A Meditation Practice by Ben Watts 

One of our recent interns, Ben Watts, was inspired by our love and promotion of all things meditation and he decided to try out a regular practice for himself. Ben wrote the below article about his experience setting up a mediation practice, read below to see what he discovered.

A Meditation Practice by Ben Watts

I am very new to meditating. Having started in January, the hurdles are not only fresh in mind but I’m still tripping over them. Over the course of the last couple of months I have fallen asleep whilst meditating, suffered back pain, yelled in frustration at my inability to concentrate, suffered neck pain, procrastinated starting for a full hour, and suffered leg pain.

However, there are lots of articles warning people that meditation is not easy. Instead, I want to say what’s helped me (besides an osteopath).

I have a theory (I’m not sure I’m allowed a theory, given how little time I’ve been meditating for, but until someone takes it away, I’ll repeat said theory). The theory is that newcomers to meditation are not discouraged solely by the practice’s difficulty, but by arriving at it harbouring the stereotype that meditation is easy, and then finding it anything but.

Imagine starting the practice with the image of a monk sat peacefully underneath a cloudless sky, besides pebbles balanced atop one another, and then sitting for the first time and feeling pain at holding your attention to your breathing. You haven’t been prepared for this.

You didn’t sign up for discomfort.

So, you stop.

Luckily, online articles on meditation often point out that the practice is far from easy. I’d had a snoop around, so I half-knew what to expect, yet still I found this stereotype impacting my practice. When I struggled, I figured it must have been because I was doing something wrong, rather than difficulty being a natural and important part of the process.

As a result, I sought to correct my practice, and the only way I saw how was to adhere closer to the prescribed “ideal”: cross-legged, twice a day, twenty minutes per session. In a shock twist, this didn’t help squat! Following these guides made my practice worse. I dreaded sitting, I struggled to settle into meditating because I didn’t want to be doing it, I’d get bored and cut off my practice early.
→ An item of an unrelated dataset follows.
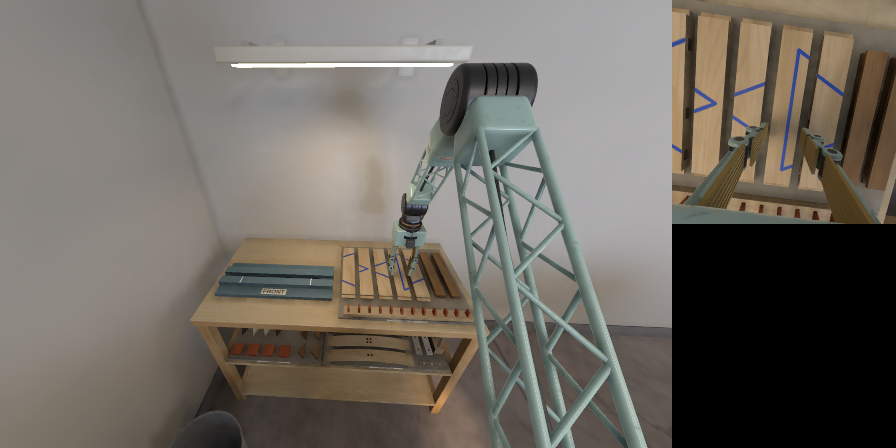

And what ended up helping? In a second shock twist, it was putting aside the strict rules. I swapped the floor for a chair, twenty minutes for ten, and instead of meditating twice a day, I sat when I felt I needed it. That last one was crucial.

Even if I’ve struggled immensely during a meditation, knowing that I wanted to do it when I started helped maintain the willpower to finish that session. I’ve found it helpful to view meditation the same way I do eating and sleeping. Some people recommend eating and sleeping at regular times daily, but that doesn’t work for me. Instead, I eat when I’m hungry and sleep when I’m tired.
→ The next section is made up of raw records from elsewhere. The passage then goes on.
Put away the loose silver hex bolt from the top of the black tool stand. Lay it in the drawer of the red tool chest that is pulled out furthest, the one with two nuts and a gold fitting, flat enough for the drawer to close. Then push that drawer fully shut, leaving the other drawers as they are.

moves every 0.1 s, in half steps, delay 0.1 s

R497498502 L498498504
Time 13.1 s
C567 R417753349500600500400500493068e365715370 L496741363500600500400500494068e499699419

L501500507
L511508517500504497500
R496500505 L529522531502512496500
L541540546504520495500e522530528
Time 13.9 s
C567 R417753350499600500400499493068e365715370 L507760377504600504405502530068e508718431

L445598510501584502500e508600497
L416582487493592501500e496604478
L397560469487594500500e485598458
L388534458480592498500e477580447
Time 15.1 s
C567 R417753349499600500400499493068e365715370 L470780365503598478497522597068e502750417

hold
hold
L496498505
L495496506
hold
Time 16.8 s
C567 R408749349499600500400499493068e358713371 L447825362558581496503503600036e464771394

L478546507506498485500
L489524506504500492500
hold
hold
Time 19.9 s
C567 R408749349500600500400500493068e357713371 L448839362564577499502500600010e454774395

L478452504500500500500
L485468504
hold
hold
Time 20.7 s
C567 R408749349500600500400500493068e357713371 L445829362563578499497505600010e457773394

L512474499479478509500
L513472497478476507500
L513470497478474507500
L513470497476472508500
Locking myself into a recommended pattern wouldn’t help me one iota, and it’s the same for meditating.

My last piece of advice would be that nothing has been as beneficial as the change from no meditation to some meditation. What sleep is to tiredness, meditation is to a cluttered mind. Imagine if you were tired but didn’t know sleep was the cure. You’d sit tired all day and have no idea how to fix it. It would be infuriating.

Even if my mind is cluttered and for whatever reason I’m not meditating, knowing that I can do something to relieve it when I choose is its own kind of comfort. I would recommend starting to anyone, however you choose to do it.